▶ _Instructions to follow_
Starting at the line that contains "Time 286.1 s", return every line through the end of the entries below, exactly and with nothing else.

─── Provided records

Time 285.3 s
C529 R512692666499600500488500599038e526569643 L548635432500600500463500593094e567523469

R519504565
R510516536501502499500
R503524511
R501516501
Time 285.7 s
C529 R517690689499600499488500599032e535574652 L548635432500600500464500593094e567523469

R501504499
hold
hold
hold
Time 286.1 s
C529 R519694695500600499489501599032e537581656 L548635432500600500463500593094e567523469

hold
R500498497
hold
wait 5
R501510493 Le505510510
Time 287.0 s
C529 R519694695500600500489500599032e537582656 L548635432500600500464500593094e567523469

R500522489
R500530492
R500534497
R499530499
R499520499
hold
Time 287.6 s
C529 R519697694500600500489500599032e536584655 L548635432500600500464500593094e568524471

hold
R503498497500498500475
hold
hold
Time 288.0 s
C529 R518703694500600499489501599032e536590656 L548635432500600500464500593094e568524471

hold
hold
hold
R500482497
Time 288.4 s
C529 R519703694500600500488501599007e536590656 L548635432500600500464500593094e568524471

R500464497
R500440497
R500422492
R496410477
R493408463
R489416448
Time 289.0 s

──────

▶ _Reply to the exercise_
Time 286.1 s
C529 R519694695500600499489501599032e537581656 L548635432500600500463500593094e567523469

hold
R500498497
hold
wait 5
R501510493 Le505510510
Time 287.0 s
C529 R519694695500600500489500599032e537582656 L548635432500600500464500593094e567523469

R500522489
R500530492
R500534497
R499530499
R499520499
hold
Time 287.6 s
C529 R519697694500600500489500599032e536584655 L548635432500600500464500593094e568524471

hold
R503498497500498500475
hold
hold
Time 288.0 s
C529 R518703694500600499489501599032e536590656 L548635432500600500464500593094e568524471

hold
hold
hold
R500482497
Time 288.4 s
C529 R519703694500600500488501599007e536590656 L548635432500600500464500593094e568524471

R500464497
R500440497
R500422492
R496410477
R493408463
R489416448
Time 289.0 s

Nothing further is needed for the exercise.